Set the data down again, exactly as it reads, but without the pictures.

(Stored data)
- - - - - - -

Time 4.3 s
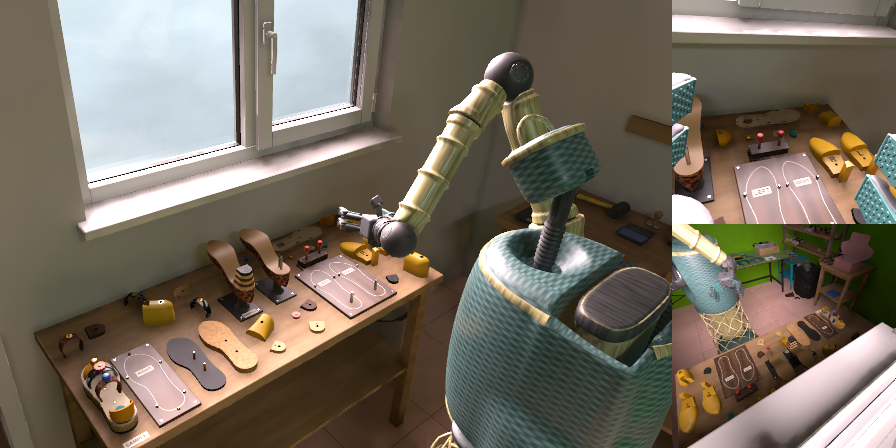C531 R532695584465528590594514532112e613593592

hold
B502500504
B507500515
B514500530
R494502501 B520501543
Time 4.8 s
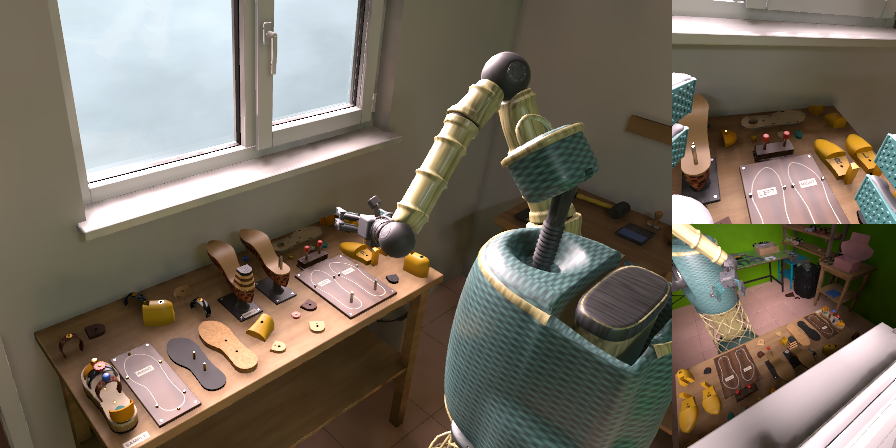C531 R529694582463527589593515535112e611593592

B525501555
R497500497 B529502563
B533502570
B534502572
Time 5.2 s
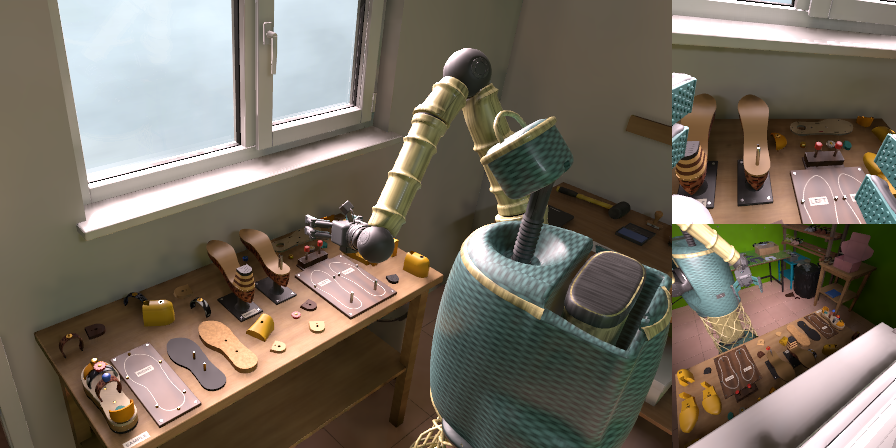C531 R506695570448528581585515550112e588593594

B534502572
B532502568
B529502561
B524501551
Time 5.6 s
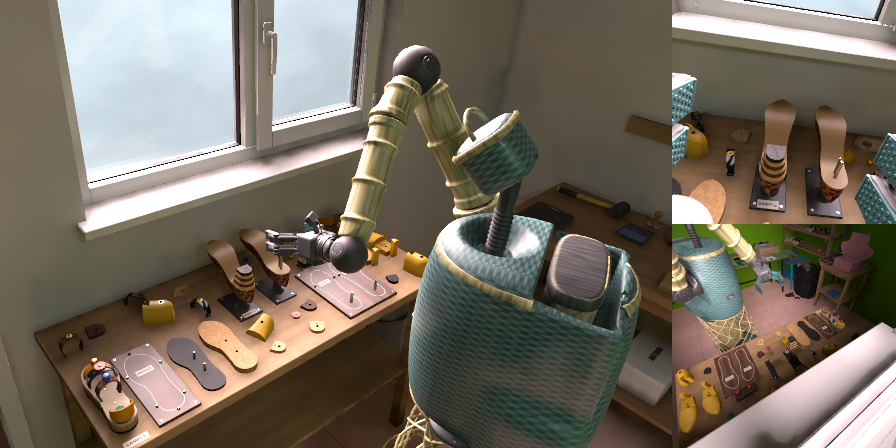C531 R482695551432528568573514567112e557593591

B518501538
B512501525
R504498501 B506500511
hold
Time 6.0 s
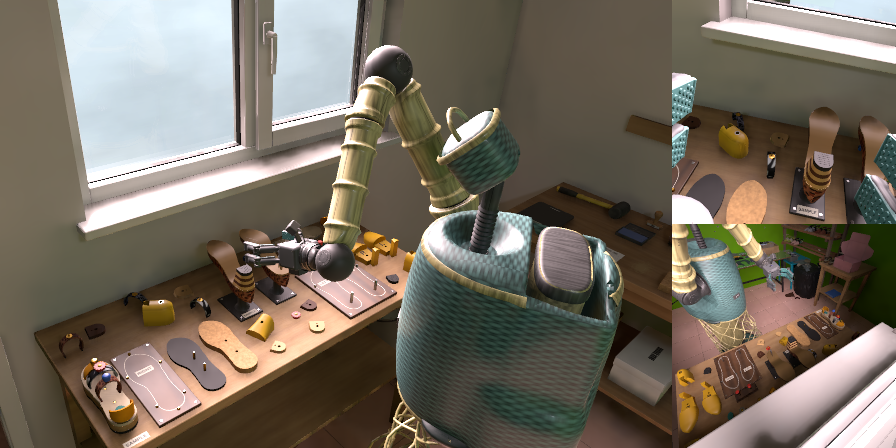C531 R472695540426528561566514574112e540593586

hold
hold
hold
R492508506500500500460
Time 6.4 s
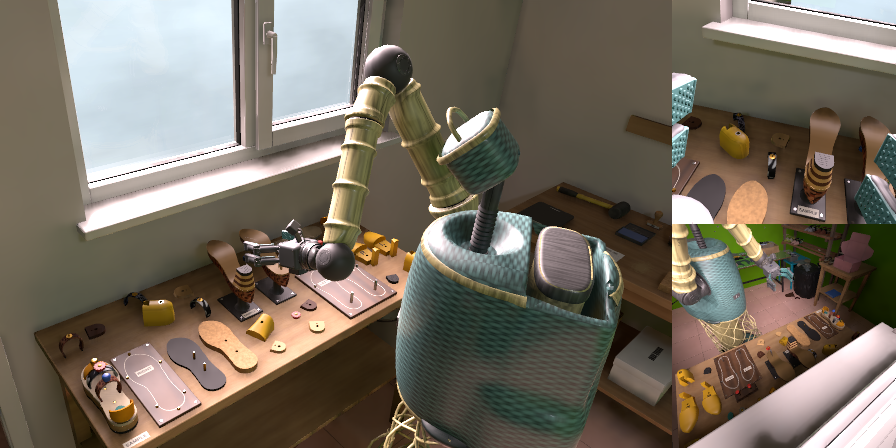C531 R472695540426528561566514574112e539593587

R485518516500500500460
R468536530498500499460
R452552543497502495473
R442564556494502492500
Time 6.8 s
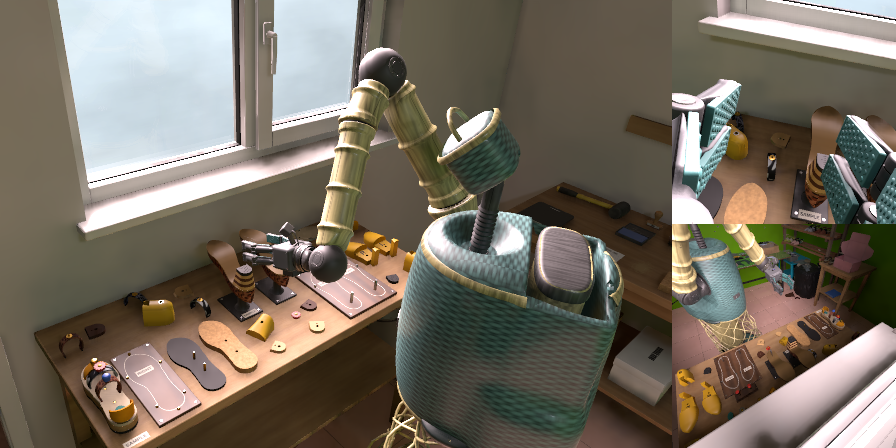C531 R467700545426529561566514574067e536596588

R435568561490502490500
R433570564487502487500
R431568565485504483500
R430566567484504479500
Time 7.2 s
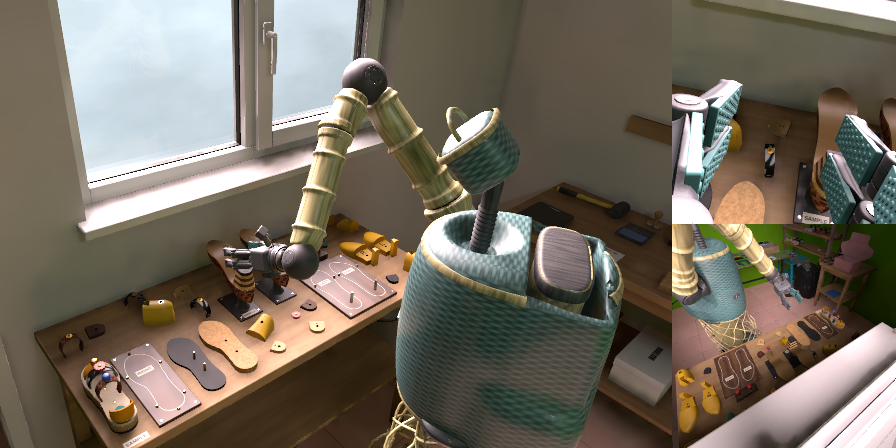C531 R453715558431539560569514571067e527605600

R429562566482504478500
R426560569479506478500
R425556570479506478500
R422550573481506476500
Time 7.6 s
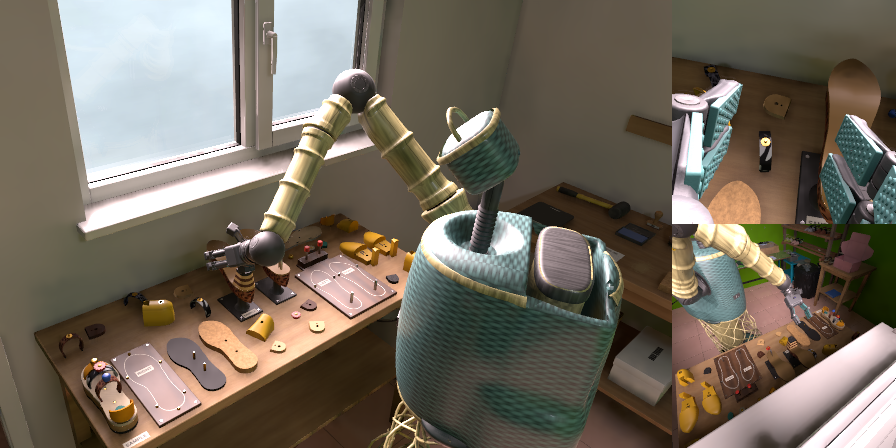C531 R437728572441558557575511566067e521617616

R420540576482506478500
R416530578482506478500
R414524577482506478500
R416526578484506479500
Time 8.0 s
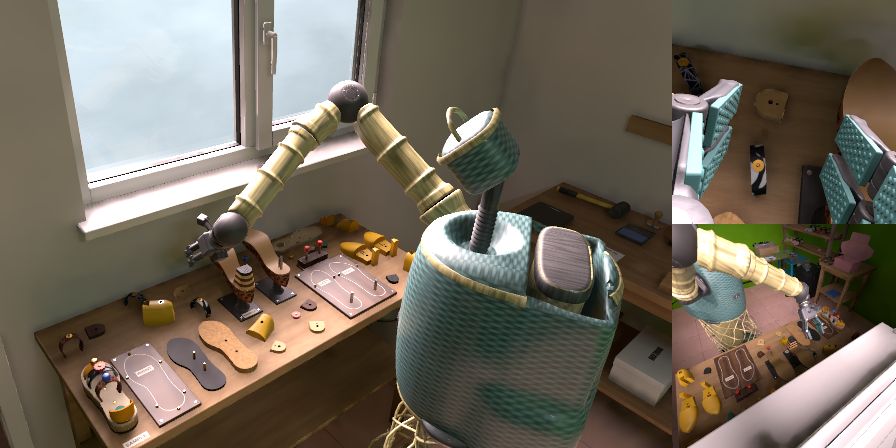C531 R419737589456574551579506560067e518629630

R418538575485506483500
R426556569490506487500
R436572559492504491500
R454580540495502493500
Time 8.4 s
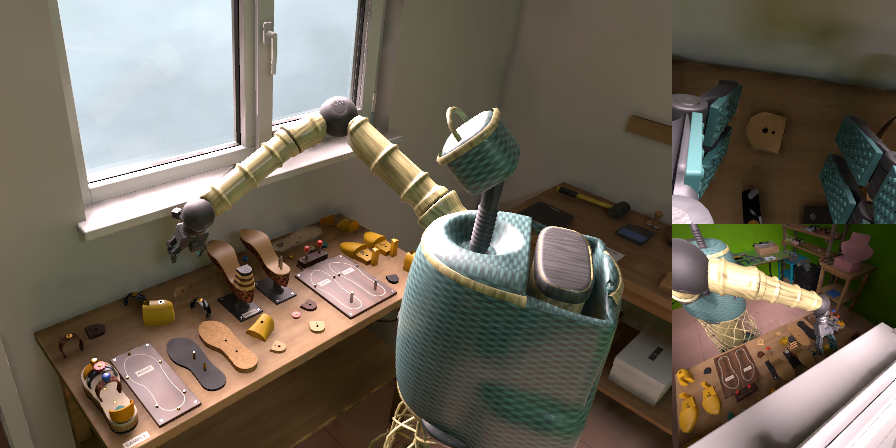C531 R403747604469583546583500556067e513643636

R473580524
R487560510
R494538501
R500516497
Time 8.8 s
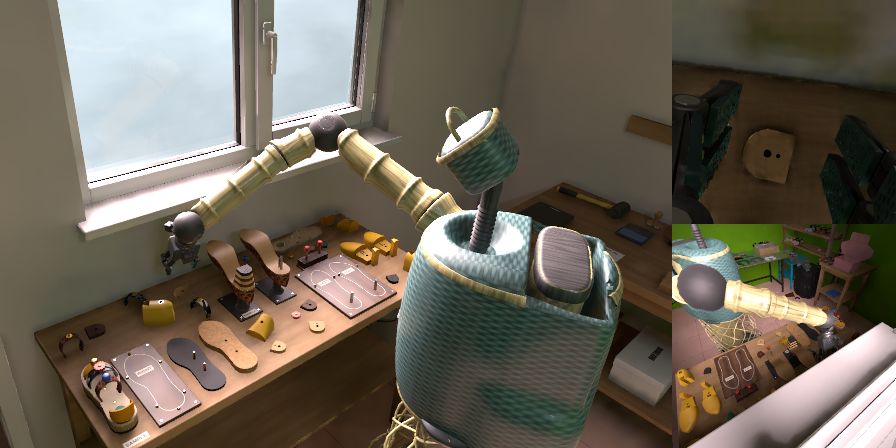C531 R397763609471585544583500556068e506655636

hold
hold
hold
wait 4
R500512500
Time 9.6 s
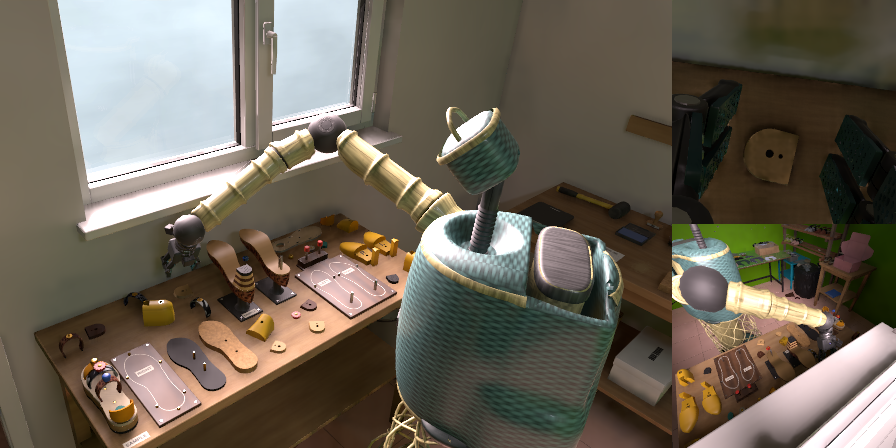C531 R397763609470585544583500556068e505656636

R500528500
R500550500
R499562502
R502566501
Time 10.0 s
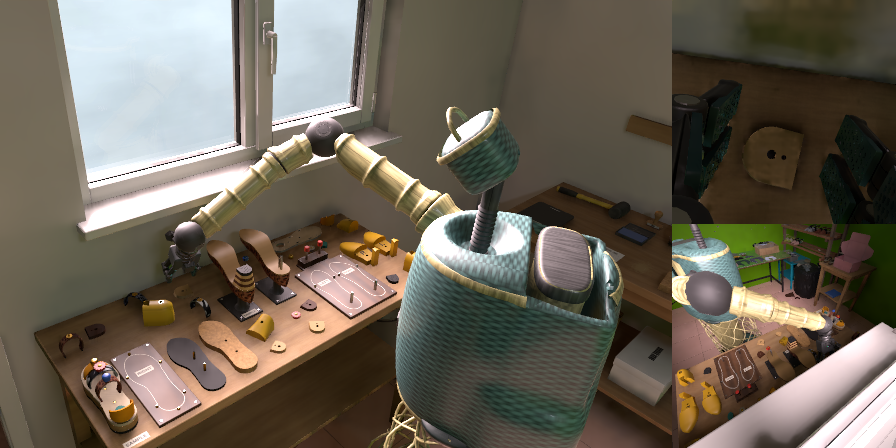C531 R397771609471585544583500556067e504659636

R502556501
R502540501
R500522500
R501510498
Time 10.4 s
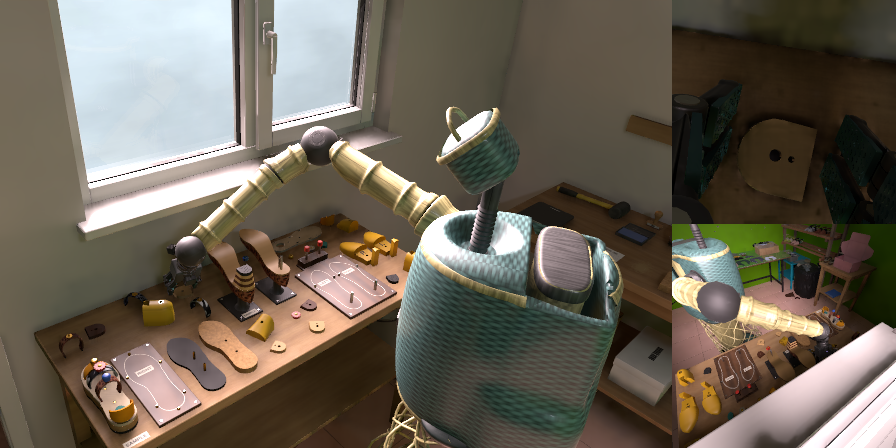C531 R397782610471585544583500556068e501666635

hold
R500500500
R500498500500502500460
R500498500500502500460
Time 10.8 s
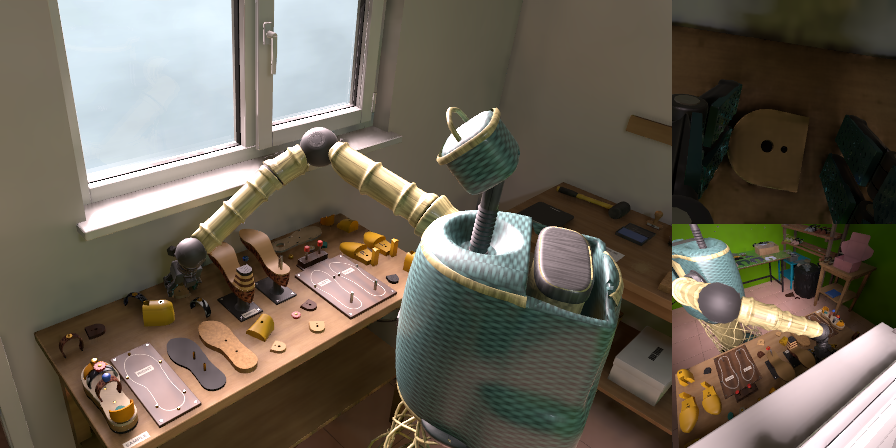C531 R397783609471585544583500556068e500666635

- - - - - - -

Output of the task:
Time 4.3 s
C531 R532695584465528590594514532112e613593592

hold
B502500504
B507500515
B514500530
R494502501 B520501543
Time 4.8 s
C531 R529694582463527589593515535112e611593592

B525501555
R497500497 B529502563
B533502570
B534502572
Time 5.2 s
C531 R506695570448528581585515550112e588593594

B534502572
B532502568
B529502561
B524501551
Time 5.6 s
C531 R482695551432528568573514567112e557593591

B518501538
B512501525
R504498501 B506500511
hold
Time 6.0 s
C531 R472695540426528561566514574112e540593586

hold
hold
hold
R492508506500500500460
Time 6.4 s
C531 R472695540426528561566514574112e539593587

R485518516500500500460
R468536530498500499460
R452552543497502495473
R442564556494502492500
Time 6.8 s
C531 R467700545426529561566514574067e536596588

R435568561490502490500
R433570564487502487500
R431568565485504483500
R430566567484504479500
Time 7.2 s
C531 R453715558431539560569514571067e527605600

R429562566482504478500
R426560569479506478500
R425556570479506478500
R422550573481506476500
Time 7.6 s
C531 R437728572441558557575511566067e521617616

R420540576482506478500
R416530578482506478500
R414524577482506478500
R416526578484506479500
Time 8.0 s
C531 R419737589456574551579506560067e518629630

R418538575485506483500
R426556569490506487500
R436572559492504491500
R454580540495502493500
Time 8.4 s
C531 R403747604469583546583500556067e513643636

R473580524
R487560510
R494538501
R500516497
Time 8.8 s
C531 R397763609471585544583500556068e506655636

hold
hold
hold
wait 4
R500512500
Time 9.6 s
C531 R397763609470585544583500556068e505656636

R500528500
R500550500
R499562502
R502566501
Time 10.0 s
C531 R397771609471585544583500556067e504659636

R502556501
R502540501
R500522500
R501510498
Time 10.4 s
C531 R397782610471585544583500556068e501666635

hold
R500500500
R500498500500502500460
R500498500500502500460
Time 10.8 s
C531 R397783609471585544583500556068e500666635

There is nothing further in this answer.